IV. Enquadramento jurídico

Como referido supra, a primeira questão suscitada no recurso que importa analisar respeita à invocada validade da cláusula justificativa da aposição de um termo ao contrato de trabalho celebrado entre as partes.

Resulta da factualidade dada como assente e mostra-se pacífico nos autos que A. e R. celebraram, entre si, um contrato de trabalho, no âmbito do qual a A. se obrigou a desempenhar as funções de rececionista de 2ª, sob as ordens, direção e autoridade da R., mediante retribuição.

Para o efeito, as partes celebraram um acordo escrito que designaram por “Contrato de trabalho a termo certo”, tendo convencionado que o “contrato terá a duração de seis meses”.

É consabido que, não obstante, a relação laboral tenha um carácter tendencialmente duradouro, os contratantes podem convencionar a estipulação de uma duração temporalmente limitada, nos termos legalmente previstos. Surge, então, a específica figura do contrato de trabalho a termo que constitui uma exceção ao carácter tendencialmente duradouro do contrato de trabalho.

 Existem situações específicas em que o legislador admite a celebração de contratos de trabalho de duração limitada.

            Subjacente a tais situações estão, por norma, necessidades de natureza temporárias (nº1 do artigo 140º do Código do Trabalho), preocupações de diminuição do risco empresarial inerente à iniciativa de novas atividades ou estimulação da política de emprego, que o legislador entendeu, serem merecedoras de tratamento especial (nº4 do aludido artigo 140º).

            Constituindo, porém, uma modalidade de contrato de trabalho específica e motivada por razões próprias, para evitar situações abusivas, o legislador consagrou um regime exigente, sobretudo no que respeita à motivação da contratação em tais circunstâncias.

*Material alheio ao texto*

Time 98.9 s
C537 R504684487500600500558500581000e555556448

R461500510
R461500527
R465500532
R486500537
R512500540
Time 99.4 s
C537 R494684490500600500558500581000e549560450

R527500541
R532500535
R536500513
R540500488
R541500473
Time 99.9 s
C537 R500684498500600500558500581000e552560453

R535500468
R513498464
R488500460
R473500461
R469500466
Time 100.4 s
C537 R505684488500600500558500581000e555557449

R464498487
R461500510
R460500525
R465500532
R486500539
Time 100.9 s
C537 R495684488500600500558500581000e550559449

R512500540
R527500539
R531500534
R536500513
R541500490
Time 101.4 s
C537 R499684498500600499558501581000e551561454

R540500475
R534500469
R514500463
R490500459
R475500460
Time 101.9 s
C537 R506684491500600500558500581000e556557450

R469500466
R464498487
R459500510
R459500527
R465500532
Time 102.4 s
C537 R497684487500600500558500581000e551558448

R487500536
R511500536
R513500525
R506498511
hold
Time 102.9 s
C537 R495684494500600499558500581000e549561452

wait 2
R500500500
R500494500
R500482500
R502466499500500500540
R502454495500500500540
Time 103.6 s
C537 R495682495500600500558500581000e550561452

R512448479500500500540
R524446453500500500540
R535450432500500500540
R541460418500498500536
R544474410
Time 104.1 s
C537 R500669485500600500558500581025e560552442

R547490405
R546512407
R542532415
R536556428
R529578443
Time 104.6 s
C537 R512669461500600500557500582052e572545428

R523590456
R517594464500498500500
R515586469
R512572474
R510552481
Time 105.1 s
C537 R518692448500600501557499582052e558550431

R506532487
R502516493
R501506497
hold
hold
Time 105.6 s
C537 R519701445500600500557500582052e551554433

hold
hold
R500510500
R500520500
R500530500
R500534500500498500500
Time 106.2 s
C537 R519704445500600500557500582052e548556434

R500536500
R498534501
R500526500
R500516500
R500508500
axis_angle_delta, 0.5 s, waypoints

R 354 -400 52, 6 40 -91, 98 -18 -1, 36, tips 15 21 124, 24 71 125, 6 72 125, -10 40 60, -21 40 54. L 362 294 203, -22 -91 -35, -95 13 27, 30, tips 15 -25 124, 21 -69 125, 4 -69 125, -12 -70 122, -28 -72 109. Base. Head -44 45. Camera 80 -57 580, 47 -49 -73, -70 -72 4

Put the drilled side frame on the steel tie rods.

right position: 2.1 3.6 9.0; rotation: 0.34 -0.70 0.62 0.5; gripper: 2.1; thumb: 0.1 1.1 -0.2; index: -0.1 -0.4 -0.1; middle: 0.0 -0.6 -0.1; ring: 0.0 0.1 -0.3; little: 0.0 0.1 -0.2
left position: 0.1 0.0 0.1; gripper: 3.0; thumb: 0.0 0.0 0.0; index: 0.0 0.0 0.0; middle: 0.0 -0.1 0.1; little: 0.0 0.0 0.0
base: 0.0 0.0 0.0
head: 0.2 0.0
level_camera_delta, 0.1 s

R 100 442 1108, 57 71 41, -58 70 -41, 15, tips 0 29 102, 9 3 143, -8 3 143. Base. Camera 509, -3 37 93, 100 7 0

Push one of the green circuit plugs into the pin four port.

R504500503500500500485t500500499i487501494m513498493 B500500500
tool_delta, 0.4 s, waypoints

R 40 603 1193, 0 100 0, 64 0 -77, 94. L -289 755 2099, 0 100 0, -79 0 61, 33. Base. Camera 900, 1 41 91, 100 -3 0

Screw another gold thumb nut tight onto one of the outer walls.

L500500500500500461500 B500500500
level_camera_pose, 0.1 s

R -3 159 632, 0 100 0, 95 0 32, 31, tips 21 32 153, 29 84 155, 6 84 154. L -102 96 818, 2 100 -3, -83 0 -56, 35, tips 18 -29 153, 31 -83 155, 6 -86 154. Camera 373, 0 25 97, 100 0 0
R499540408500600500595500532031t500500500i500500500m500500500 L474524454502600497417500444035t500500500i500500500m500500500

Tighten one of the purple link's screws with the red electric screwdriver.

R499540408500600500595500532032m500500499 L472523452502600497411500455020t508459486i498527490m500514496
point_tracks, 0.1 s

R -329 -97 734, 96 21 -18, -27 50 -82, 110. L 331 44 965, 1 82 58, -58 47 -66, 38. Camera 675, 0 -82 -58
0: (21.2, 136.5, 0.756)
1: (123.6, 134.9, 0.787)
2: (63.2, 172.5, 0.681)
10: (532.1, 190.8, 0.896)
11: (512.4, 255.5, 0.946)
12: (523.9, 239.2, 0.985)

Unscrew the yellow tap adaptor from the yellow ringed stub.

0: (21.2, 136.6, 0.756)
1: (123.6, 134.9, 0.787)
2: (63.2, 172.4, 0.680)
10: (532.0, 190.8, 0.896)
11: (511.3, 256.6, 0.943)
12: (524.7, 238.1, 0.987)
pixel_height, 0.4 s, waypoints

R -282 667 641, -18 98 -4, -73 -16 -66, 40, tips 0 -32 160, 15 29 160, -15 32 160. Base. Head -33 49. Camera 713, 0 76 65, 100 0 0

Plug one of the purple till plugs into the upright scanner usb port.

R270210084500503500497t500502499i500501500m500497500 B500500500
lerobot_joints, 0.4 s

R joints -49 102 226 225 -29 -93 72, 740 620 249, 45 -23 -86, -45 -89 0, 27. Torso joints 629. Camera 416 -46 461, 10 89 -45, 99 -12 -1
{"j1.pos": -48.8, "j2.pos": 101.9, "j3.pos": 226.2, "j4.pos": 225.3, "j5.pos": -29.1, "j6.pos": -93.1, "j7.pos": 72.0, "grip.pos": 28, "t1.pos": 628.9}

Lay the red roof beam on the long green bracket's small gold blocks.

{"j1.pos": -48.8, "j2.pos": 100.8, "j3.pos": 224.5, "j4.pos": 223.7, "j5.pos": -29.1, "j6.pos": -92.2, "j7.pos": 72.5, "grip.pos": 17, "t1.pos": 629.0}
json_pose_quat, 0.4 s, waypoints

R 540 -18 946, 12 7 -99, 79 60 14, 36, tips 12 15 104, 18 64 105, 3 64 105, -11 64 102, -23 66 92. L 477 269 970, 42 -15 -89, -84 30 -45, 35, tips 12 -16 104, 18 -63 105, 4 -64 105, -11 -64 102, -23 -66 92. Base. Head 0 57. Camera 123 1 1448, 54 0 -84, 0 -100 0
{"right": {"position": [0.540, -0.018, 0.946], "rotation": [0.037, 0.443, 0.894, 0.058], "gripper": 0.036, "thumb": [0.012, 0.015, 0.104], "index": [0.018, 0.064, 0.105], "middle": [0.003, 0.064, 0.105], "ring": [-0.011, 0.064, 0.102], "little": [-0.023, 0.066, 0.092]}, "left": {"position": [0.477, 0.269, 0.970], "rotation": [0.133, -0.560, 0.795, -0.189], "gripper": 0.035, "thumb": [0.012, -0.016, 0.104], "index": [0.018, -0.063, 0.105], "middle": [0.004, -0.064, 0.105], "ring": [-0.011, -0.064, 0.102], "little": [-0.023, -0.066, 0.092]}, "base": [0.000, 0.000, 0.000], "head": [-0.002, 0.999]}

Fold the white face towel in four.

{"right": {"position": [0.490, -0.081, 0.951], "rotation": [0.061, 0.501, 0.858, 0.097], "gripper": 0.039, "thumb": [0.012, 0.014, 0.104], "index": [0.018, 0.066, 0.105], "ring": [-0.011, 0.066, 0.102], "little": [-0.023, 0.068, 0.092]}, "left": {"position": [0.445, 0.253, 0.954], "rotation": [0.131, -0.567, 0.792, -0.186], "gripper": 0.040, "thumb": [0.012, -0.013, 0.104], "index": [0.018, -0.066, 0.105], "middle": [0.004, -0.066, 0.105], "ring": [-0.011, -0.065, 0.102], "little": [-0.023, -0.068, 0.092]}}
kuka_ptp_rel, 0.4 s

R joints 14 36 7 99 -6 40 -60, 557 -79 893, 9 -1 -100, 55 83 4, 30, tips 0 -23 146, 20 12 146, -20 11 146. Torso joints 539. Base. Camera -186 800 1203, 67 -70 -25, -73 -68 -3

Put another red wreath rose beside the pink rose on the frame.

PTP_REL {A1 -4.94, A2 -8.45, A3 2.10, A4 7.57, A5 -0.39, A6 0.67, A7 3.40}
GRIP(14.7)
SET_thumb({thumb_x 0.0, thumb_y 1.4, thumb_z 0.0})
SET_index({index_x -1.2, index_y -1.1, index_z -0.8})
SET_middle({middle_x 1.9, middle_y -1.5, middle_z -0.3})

            Este tipo contratual não só está sujeito à forma escrita, como o conteúdo do acordado tem de respeitar as exigências previstas no artigo 141º do Código do Trabalho. Entre elas, encontra-se a indicação do termo estipulado e do respetivo motivo justificativo [cfr. alínea e) do nº1 do mencionado preceito]. Nos termos do nº3 do normativo, a indicação do motivo justificativo deve ser feita com menção expressa dos factos que o integram, devendo estabelecer-se a relação entre a justificação invocada e o termo estipulado (realce da nossa responsabilidade).

            Acresce que nos termos previstos pelo nº 5 do artigo 140º do mencionado diploma legal, cabe ao empregador a prova dos factos que justificam a celebração do contrato a termo.

            Finalmente, sempre que a estipulação do termo tenha por fim iludir as disposições que regulam o contrato sem termo, o mesmo for celebrado fora dos casos legalmente previstos ou se omitam ou sejam insuficientes as referências ao termo e ao motivo justificativo, a lei considera sem termo o contrato celebrado nessas circunstâncias (cfr. artigo 147º do Código do Trabalho).

            No caso em apreço nos autos, a controvérsia incide precisamente sobre o motivo justificativo da contratação a termo convencionado.

            Analisemos, então!

            Estipularam as partes na cláusula 3ª do acordo escrito celebrado, o seguinte:

            - «Este contrato terá a duração de SEIS MESES e justifica-se pela alínea a), do nº 4, do artigo 140º do Código do Trabalho Português, aprovada pela Lei nº 13/2012, de 25 de Junho (e alterações e retificações posteriores): início de exploração de uma nova unidade hoteleira, com data de abertura a 21 de Junho de 2014, não se sabendo ainda quais as reais necessidades de trabalhadores para proceder ao desenvolvimento cabal da atividade em questão.»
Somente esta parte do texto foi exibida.